Das liegt daran, dass die Akademikerinnen zu wenige und die Sozialhilfeempfängerinnen zu viele Kinder kriegen. Schuld daran sind vor allem die Migranten, die sich nicht integrieren wollen und von deutscher Stütze in ihrer Parallelgesellschaft leben, in der neben den Kindern auch der Fundamentalismus und die Gewalt gedeihen.

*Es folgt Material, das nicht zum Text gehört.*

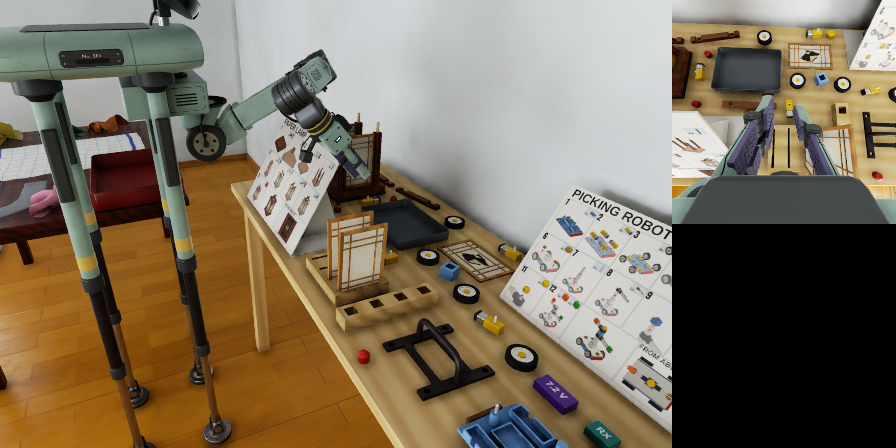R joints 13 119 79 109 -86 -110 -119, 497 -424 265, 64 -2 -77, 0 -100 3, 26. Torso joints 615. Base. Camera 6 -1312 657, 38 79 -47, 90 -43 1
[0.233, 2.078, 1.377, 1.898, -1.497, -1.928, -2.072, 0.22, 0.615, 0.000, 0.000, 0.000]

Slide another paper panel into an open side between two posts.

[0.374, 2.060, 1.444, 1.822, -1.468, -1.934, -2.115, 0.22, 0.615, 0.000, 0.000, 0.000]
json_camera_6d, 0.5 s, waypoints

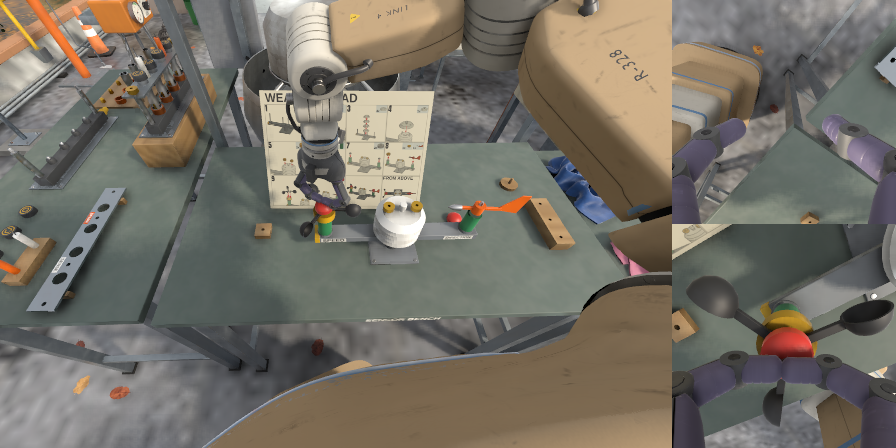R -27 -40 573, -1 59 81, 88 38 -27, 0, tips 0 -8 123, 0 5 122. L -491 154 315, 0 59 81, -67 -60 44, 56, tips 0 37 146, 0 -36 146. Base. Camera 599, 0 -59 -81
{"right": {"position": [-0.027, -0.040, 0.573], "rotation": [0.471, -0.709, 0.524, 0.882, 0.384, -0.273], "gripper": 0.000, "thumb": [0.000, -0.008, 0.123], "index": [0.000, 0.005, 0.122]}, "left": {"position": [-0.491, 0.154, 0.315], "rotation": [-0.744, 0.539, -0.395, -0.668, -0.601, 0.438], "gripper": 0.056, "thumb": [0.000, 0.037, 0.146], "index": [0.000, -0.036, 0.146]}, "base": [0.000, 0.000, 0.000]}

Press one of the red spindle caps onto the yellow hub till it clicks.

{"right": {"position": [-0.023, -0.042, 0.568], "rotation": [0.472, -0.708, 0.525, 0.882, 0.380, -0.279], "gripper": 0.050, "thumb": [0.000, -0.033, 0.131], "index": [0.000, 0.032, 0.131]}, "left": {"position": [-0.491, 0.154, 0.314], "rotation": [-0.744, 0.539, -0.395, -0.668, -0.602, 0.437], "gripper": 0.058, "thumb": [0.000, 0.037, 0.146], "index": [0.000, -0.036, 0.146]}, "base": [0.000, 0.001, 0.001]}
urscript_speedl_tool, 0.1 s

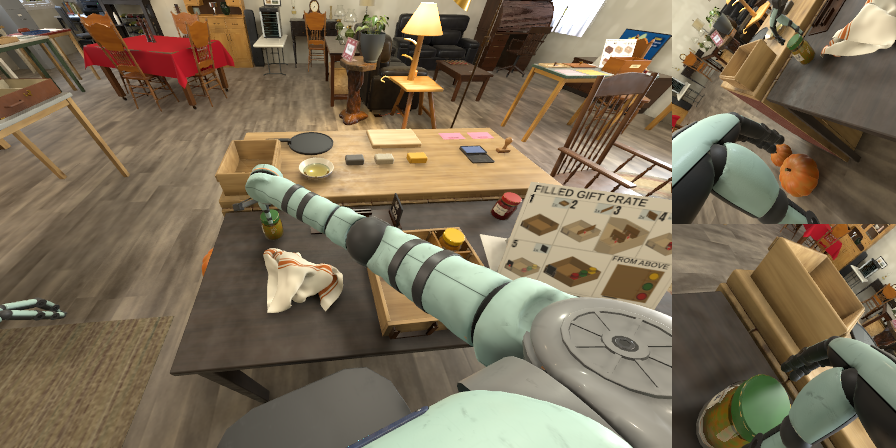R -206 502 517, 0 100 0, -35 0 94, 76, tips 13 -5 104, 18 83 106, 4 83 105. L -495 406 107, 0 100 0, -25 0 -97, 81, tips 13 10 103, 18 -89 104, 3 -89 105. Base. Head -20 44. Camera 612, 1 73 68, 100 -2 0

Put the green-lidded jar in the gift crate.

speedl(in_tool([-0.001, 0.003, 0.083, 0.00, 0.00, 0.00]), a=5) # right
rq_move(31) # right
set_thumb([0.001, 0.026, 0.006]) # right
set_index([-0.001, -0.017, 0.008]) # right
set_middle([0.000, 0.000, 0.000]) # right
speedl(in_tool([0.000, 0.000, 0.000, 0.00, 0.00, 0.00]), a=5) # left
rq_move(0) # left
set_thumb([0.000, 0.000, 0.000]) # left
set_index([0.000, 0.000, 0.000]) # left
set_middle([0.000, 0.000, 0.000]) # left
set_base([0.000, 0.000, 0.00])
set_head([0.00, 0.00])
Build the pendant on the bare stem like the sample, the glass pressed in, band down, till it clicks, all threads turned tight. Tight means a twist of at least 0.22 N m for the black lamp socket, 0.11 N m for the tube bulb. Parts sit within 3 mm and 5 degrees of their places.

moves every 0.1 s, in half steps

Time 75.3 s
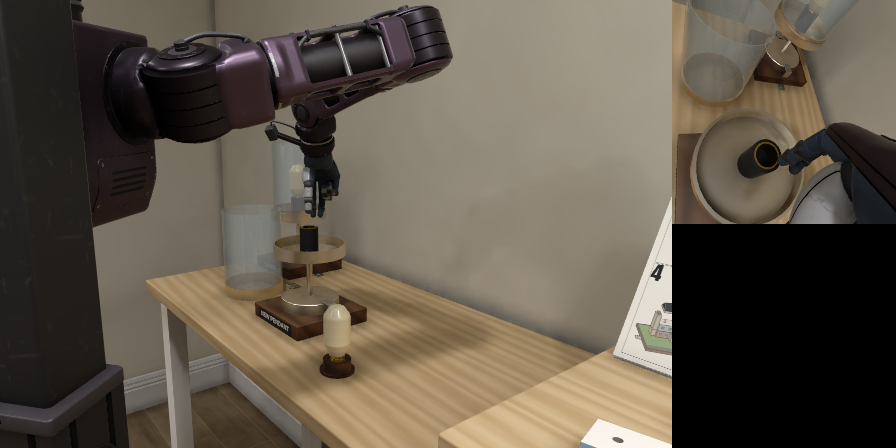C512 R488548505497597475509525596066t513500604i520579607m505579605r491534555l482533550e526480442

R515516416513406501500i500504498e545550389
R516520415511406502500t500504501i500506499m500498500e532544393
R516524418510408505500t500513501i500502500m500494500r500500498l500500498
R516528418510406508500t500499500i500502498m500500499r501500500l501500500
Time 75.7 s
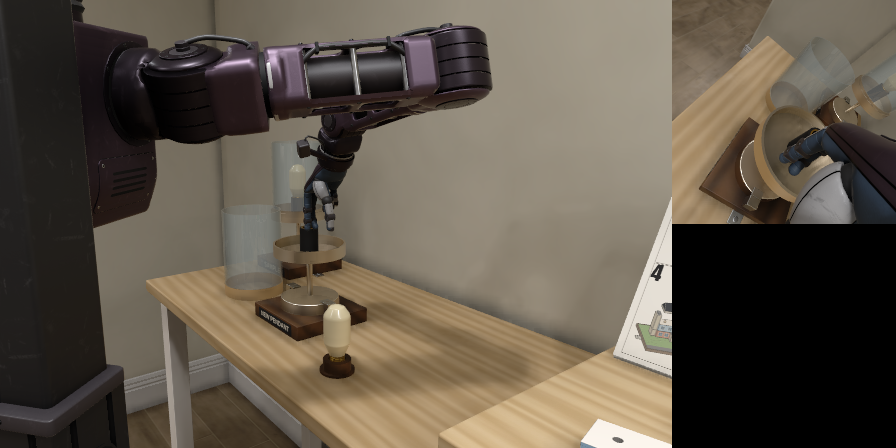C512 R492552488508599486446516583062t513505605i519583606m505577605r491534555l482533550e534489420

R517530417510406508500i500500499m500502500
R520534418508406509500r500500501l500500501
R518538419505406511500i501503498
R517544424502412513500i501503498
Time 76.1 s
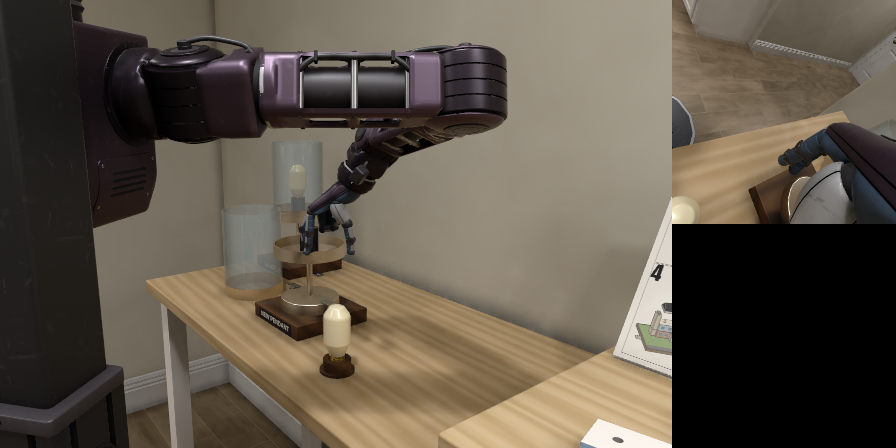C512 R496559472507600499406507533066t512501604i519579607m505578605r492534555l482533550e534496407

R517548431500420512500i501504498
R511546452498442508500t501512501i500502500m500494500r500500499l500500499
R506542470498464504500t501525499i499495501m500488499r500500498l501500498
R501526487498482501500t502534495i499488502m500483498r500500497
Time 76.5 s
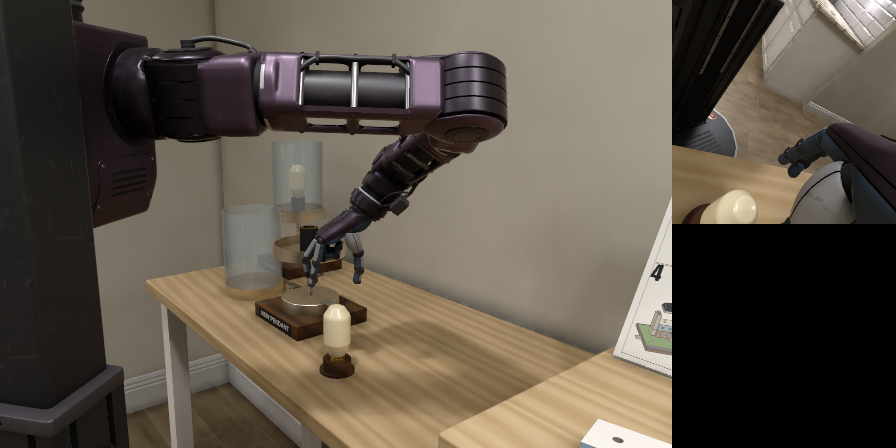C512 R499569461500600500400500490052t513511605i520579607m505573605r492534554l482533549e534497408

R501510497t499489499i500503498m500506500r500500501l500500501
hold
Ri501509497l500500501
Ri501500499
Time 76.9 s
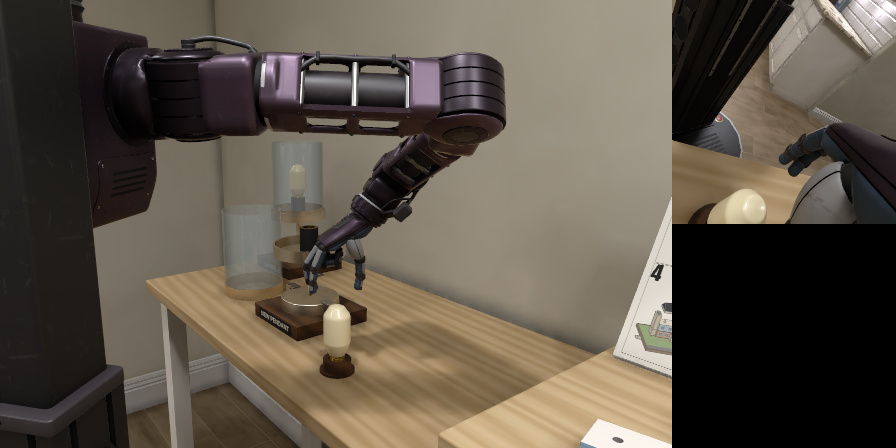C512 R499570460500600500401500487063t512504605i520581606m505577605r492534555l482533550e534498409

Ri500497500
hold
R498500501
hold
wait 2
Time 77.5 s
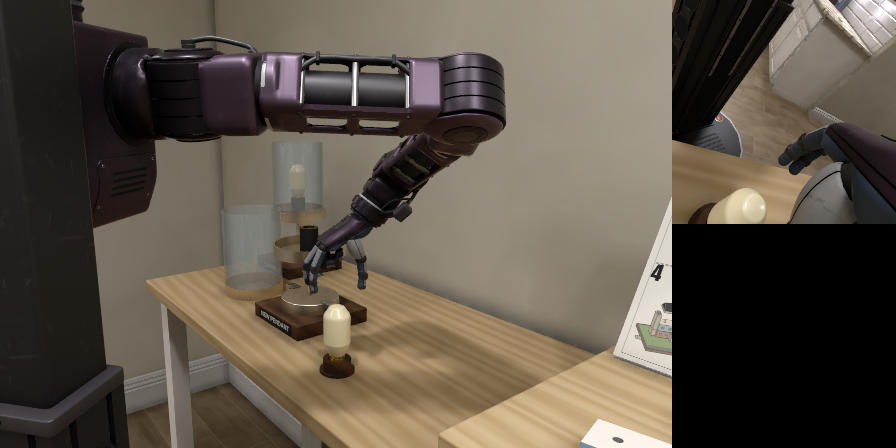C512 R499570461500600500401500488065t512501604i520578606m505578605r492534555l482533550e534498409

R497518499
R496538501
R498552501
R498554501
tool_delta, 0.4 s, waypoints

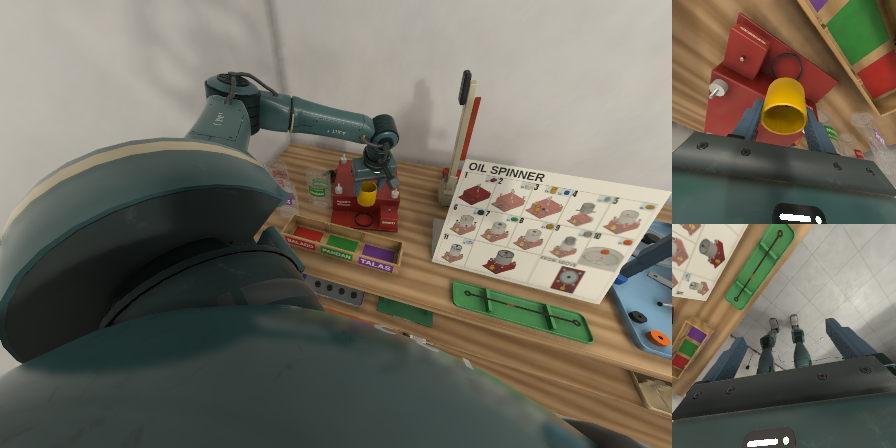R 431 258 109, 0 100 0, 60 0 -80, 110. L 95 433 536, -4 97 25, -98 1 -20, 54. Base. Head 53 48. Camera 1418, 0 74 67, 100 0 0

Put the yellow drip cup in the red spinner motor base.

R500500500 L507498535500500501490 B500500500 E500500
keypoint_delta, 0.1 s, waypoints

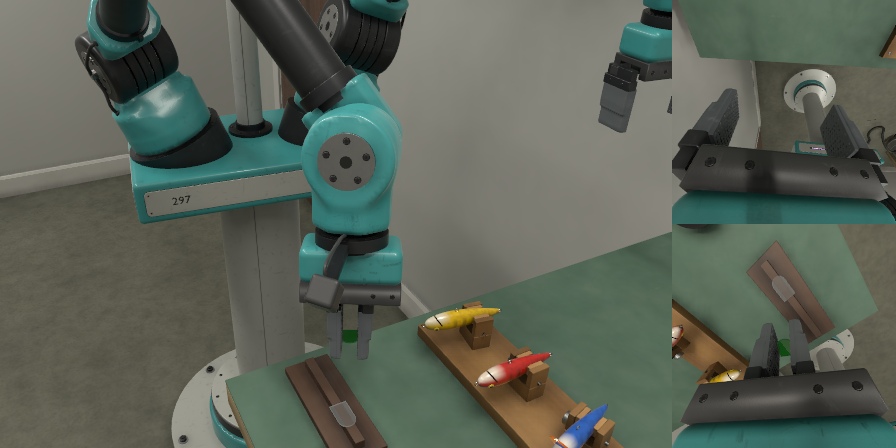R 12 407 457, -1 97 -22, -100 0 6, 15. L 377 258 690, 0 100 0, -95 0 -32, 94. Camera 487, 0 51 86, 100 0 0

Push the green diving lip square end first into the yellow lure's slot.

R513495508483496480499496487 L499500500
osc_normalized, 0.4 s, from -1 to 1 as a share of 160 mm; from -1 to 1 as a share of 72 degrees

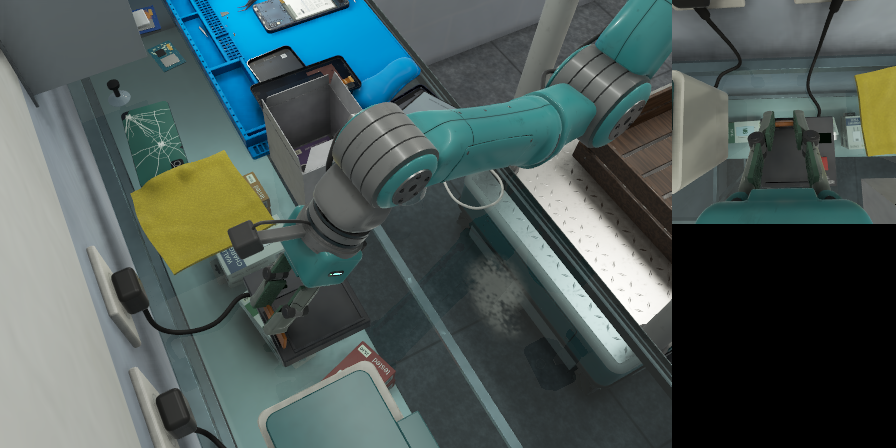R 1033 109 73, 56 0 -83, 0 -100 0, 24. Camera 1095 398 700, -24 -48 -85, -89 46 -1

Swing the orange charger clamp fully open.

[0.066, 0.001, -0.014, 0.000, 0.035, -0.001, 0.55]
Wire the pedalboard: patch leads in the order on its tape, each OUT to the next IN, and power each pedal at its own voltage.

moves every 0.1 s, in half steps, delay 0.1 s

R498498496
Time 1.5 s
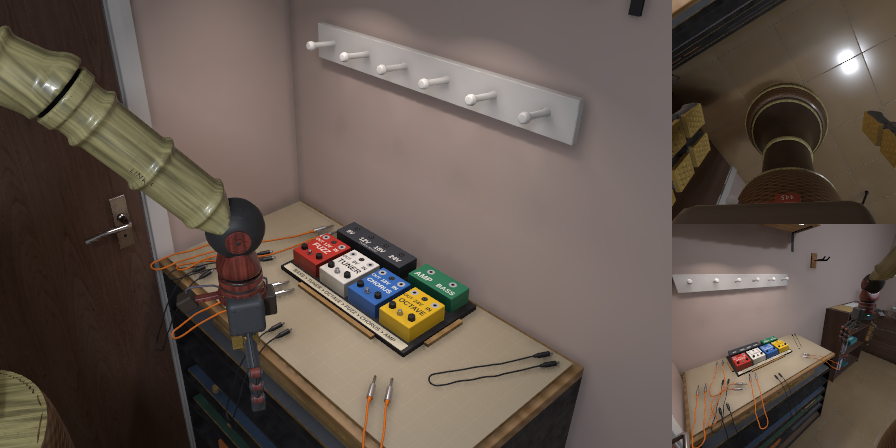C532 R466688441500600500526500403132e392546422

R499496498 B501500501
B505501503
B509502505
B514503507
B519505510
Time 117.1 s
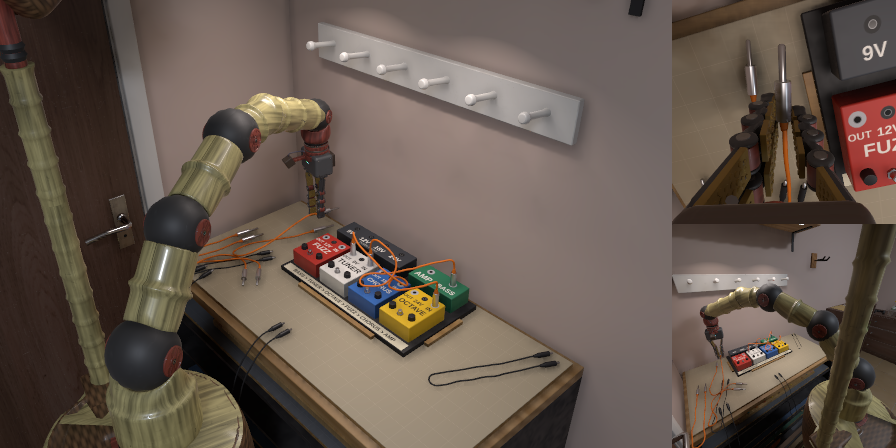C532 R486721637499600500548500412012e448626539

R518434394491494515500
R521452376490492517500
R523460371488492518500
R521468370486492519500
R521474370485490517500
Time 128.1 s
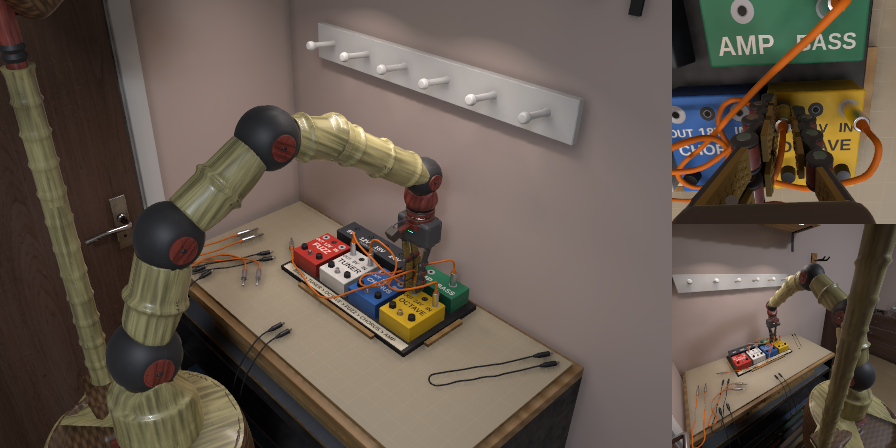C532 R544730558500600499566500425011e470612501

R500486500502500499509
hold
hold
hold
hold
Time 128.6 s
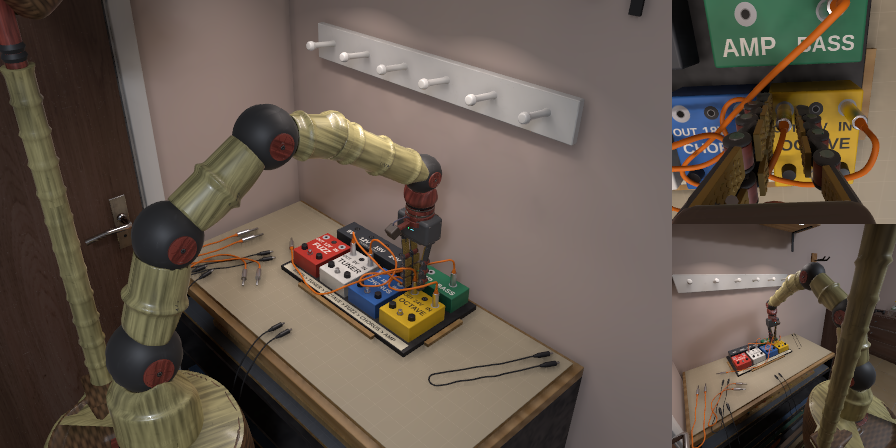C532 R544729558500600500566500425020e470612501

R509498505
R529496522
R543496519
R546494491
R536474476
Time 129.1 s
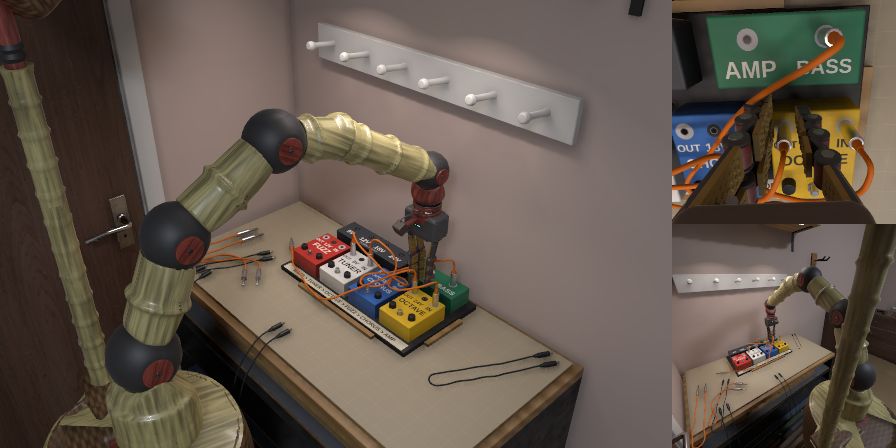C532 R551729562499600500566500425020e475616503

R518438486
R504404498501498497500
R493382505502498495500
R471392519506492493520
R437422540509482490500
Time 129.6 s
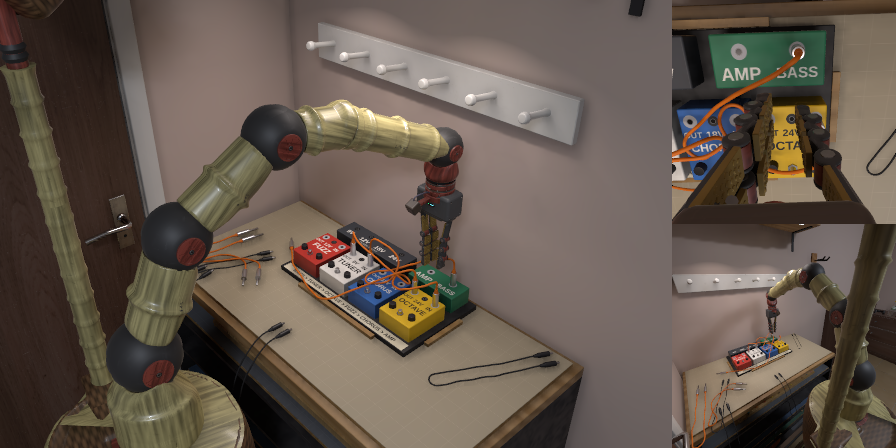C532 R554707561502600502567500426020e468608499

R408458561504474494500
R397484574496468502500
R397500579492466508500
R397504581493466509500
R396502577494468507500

Und die deutsche Politik, die deutsche Gesellschaft, traut sich nicht, dies zu ändern, getrieben und beherrscht von den "Gutmenschen" ( der Begriff zieht sich als Bezeichnung all derer durchs Buch, die Sarrazin irgendwie doof und naiv findet). Das Land will nicht auf Sarrazin hören, den Rufer in der Wüste. Und wird schon sehen, was es davon hat.
Das Buch gehört damit zum Genre der Niedergangsliteratur, die auch deshalb beim Leser solchen Anklang findet, weil der Niedergang in wohlhabenden Gesellschaften zur latenten Angst der Menschen gehört.